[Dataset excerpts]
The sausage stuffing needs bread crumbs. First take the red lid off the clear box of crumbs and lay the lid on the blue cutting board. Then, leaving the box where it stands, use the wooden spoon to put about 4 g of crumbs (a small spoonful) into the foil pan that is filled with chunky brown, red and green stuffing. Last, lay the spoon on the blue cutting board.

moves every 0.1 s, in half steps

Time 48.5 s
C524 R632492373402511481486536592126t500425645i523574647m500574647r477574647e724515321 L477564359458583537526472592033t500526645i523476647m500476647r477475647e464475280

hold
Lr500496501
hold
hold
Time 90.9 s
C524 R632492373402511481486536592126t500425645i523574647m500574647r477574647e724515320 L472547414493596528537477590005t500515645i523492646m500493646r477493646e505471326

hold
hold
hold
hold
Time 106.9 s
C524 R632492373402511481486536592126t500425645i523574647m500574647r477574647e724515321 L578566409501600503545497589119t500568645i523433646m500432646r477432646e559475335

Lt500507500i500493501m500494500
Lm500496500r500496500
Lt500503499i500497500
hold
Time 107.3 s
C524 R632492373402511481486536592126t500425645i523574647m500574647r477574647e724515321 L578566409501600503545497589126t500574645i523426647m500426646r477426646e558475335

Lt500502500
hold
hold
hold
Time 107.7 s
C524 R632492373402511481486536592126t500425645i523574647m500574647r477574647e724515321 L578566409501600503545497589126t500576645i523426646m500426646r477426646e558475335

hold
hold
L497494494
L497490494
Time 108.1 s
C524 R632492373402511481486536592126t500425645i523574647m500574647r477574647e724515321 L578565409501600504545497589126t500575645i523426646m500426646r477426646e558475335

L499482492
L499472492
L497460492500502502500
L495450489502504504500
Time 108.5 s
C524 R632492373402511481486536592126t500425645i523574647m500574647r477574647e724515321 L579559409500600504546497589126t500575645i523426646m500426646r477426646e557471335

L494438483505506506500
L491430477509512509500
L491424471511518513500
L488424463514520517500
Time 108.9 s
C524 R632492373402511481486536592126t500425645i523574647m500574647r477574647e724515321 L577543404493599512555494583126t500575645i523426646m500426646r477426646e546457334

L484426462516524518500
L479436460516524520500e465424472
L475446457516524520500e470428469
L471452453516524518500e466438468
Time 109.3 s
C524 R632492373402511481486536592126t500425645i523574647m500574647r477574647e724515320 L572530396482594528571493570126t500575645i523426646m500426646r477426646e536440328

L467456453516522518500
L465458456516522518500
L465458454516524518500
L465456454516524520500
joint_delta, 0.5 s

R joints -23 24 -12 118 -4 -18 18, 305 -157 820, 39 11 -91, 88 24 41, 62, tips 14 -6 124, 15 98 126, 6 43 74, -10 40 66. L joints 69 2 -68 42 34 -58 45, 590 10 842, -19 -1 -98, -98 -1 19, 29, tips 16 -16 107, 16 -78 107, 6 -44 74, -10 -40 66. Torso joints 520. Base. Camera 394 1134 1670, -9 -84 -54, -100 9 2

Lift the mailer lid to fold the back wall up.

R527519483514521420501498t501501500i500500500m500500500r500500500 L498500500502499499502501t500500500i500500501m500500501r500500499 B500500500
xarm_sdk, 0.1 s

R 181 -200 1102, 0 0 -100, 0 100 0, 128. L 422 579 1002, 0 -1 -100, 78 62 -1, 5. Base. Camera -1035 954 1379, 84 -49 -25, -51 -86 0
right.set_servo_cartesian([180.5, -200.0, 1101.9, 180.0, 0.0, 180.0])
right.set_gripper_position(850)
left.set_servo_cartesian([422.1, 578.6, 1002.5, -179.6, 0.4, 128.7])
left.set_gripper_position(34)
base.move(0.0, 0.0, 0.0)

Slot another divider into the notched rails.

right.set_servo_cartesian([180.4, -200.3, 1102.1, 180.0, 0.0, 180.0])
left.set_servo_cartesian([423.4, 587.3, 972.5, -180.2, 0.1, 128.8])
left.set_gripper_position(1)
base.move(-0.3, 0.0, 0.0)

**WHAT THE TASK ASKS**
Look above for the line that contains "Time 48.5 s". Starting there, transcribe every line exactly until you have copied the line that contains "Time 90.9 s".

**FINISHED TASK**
Time 48.5 s
C524 R632492373402511481486536592126t500425645i523574647m500574647r477574647e724515321 L477564359458583537526472592033t500526645i523476647m500476647r477475647e464475280

hold
Lr500496501
hold
hold
Time 90.9 s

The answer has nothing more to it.